The Finns, trailing 5-1, were on the power play with a little over two minutes left in the third period. A dangerous shot from forward Susanna Tapani looked like it just pinged off the post, and the official behind the net made the no-goal hand motion. Play continued without a stoppage for the remaining two minutes, the final horn sounded, and announcer Kenny Albert declared Team USA victorious in their Olympic opener. Nice! The game now being officially over, the American broadcast went to the postgame panel and then to commercial. Hockey fans across the country, rejoicing in this 5-1 victory but mourning the tournament-ending injury to alternate captain Brianna Decker, turned off their TVs or just stopped paying attention, due to the game being, as you know, officially over.

It wasn't over. The broadcast returned from commercial and there was more hockey being played on the screen—not a re-air, not a highlight package, but the final two minutes of the game, for a second time. Back in Beijing, the officials had reviewed the Tapani shot off the post and seen that she had gotten the puck past U.S. goaltender Maddie Rooney, and that the game would need to be started up again from the 2:20-remaining mark. The puck had ricocheted off the camera in the net and back out.

There would be no furious two-minute, four-goal rally for Finland, but at least they got their second goal counted, and they seemed quite happy about it in the celebration captured on the Finnish broadcast. Perhaps their joy was due to the fact that this wasn't the first time the refs tried to screw over their team in a game against the United States in an international tournament. The last time, the refs succeeded: Finland had an OT winner taken away due to an iffy goaltender interference call in the gold medal game at the 2019 world championships.

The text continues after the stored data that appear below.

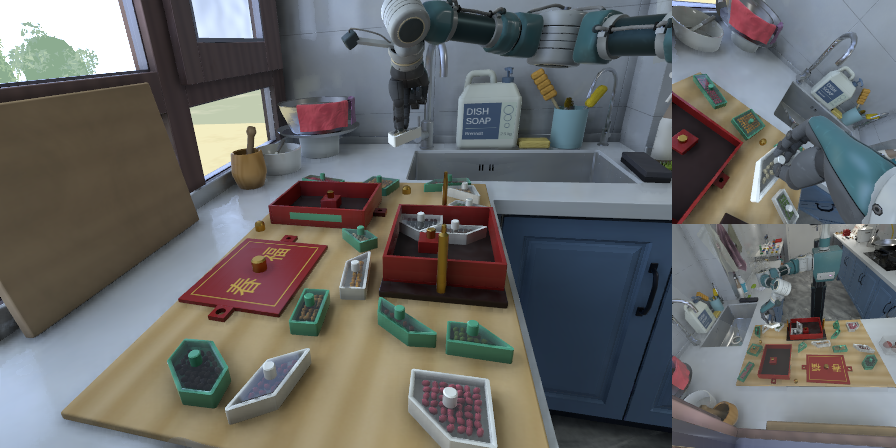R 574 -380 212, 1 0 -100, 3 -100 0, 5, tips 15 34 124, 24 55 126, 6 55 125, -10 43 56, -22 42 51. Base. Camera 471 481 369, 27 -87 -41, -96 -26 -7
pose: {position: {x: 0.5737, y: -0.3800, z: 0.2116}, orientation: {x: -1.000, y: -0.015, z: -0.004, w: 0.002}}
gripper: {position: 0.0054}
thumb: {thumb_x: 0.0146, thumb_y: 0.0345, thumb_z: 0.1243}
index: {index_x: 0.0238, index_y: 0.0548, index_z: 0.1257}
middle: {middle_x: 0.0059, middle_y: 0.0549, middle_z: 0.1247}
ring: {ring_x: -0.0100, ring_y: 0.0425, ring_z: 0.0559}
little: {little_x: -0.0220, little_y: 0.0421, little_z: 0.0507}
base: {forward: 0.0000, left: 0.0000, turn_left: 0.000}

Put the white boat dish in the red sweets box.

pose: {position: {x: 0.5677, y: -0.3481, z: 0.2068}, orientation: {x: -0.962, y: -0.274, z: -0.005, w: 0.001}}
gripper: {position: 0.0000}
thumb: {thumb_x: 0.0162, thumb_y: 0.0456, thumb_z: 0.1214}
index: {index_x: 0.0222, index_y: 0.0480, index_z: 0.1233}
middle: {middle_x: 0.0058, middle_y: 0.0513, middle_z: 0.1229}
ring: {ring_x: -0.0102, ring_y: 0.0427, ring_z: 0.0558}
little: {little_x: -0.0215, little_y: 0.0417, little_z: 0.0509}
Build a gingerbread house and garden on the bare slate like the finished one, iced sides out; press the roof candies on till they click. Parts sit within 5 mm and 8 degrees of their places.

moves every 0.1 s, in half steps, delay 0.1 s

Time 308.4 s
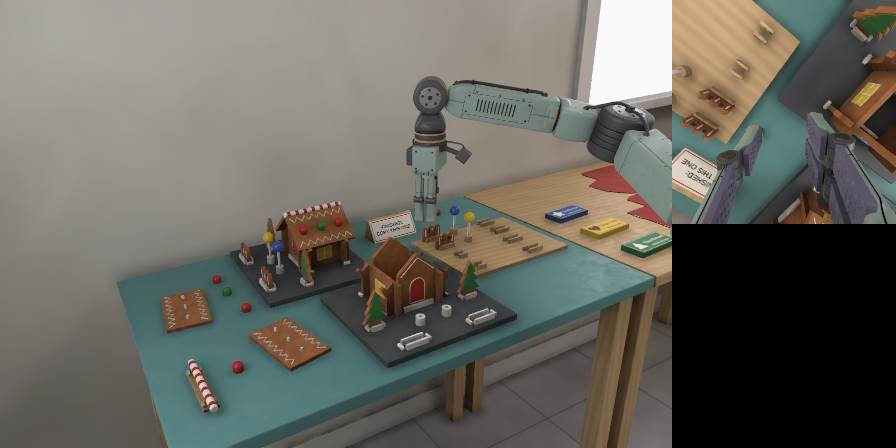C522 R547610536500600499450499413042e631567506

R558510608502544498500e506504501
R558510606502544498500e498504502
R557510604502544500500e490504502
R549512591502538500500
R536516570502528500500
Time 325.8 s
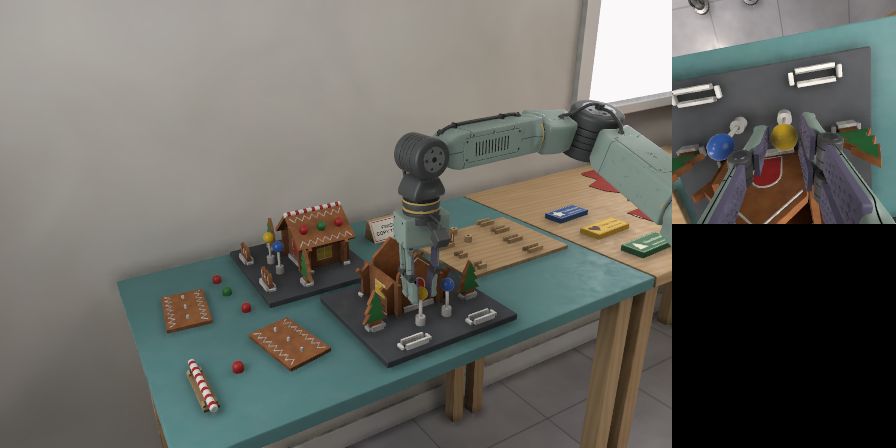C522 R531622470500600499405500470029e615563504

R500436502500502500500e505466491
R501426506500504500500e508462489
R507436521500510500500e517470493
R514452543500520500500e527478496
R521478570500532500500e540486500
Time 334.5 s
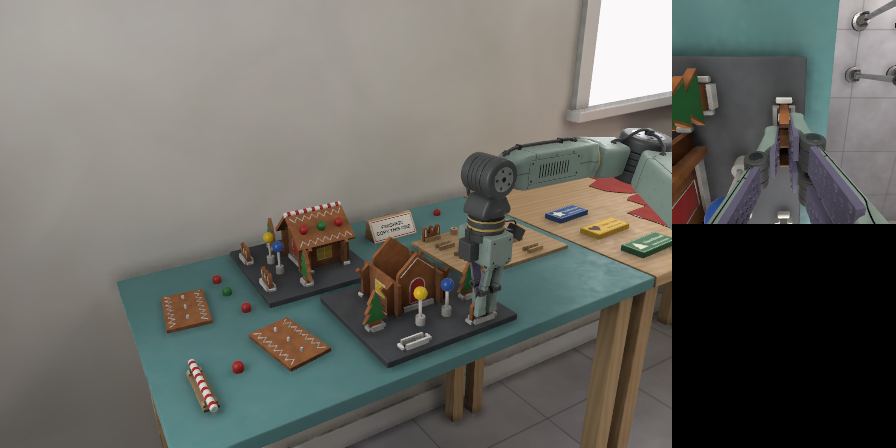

I am seeing an alarming trend here. Just a few months ago at the 2021 world championships, Canadian captain Marie-Philip Poulin scored the tournament-winning goal in overtime against the U.S., didn't get a goal call on the ice, and everyone was just awkwardly skating around for another minute until the review buzzer finally sounded. Allow me to offer a solution to this problem of belated calls: The on-ice officials could rule every shot a goal, let the players celebrate in the moment, and then simply take the goals away later, as necessary.